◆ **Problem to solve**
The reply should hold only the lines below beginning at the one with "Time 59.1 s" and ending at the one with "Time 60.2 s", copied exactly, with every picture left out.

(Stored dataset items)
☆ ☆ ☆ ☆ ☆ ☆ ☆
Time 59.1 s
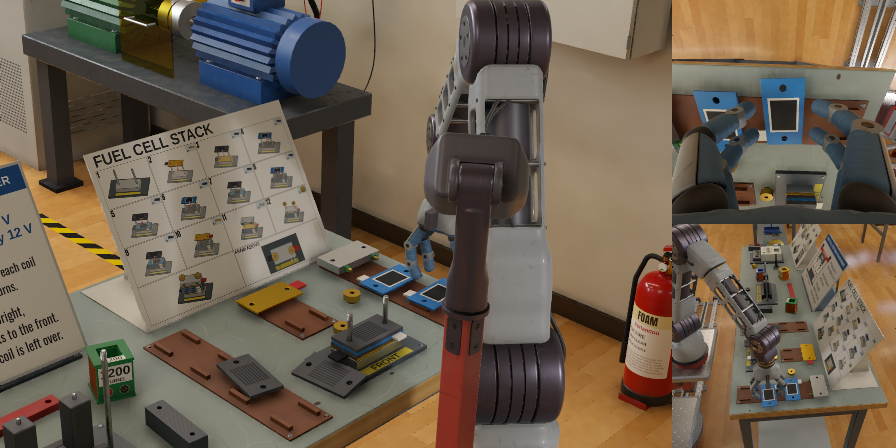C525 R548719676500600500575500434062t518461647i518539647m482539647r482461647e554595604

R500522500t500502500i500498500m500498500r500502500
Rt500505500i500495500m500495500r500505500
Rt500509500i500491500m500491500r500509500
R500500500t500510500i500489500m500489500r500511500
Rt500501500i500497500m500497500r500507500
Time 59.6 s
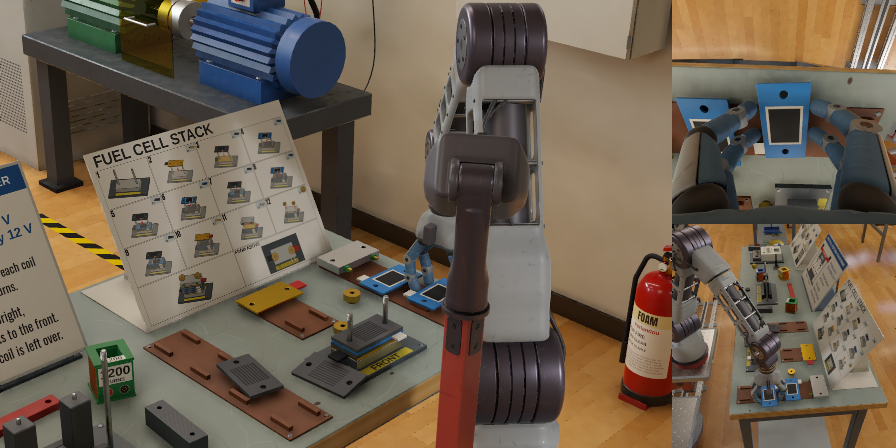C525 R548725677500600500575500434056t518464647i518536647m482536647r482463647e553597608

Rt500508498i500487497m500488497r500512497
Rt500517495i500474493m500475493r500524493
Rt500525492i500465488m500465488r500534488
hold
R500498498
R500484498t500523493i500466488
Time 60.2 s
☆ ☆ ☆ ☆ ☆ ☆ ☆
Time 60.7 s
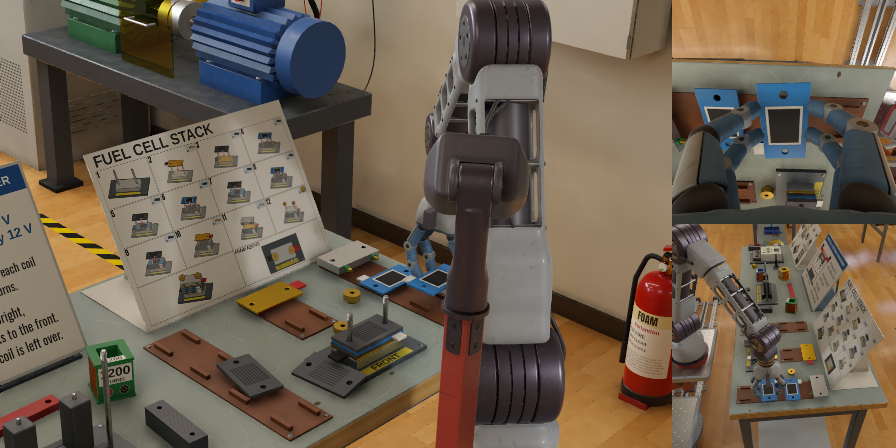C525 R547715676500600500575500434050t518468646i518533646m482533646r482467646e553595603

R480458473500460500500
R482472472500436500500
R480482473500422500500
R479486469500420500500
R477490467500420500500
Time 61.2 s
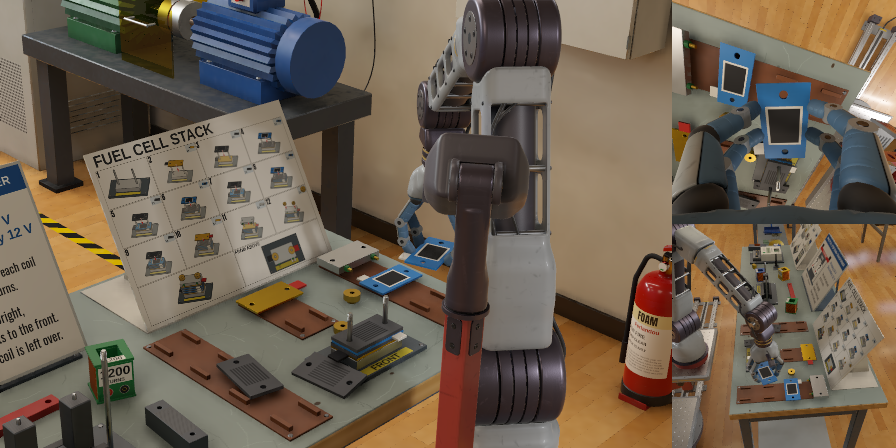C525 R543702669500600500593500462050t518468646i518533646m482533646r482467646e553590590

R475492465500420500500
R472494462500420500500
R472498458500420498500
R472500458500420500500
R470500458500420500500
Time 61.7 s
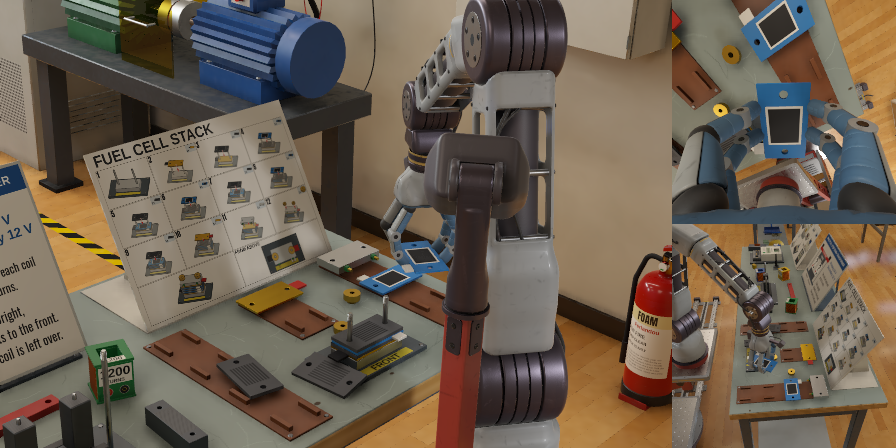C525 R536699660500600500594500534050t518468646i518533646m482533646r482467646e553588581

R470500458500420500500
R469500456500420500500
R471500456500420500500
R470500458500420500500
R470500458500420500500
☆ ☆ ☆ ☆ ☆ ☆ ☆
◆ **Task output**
Time 59.1 s
C525 R548719676500600500575500434062t518461647i518539647m482539647r482461647e554595604

R500522500t500502500i500498500m500498500r500502500
Rt500505500i500495500m500495500r500505500
Rt500509500i500491500m500491500r500509500
R500500500t500510500i500489500m500489500r500511500
Rt500501500i500497500m500497500r500507500
Time 59.6 s
C525 R548725677500600500575500434056t518464647i518536647m482536647r482463647e553597608

Rt500508498i500487497m500488497r500512497
Rt500517495i500474493m500475493r500524493
Rt500525492i500465488m500465488r500534488
hold
R500498498
R500484498t500523493i500466488
Time 60.2 s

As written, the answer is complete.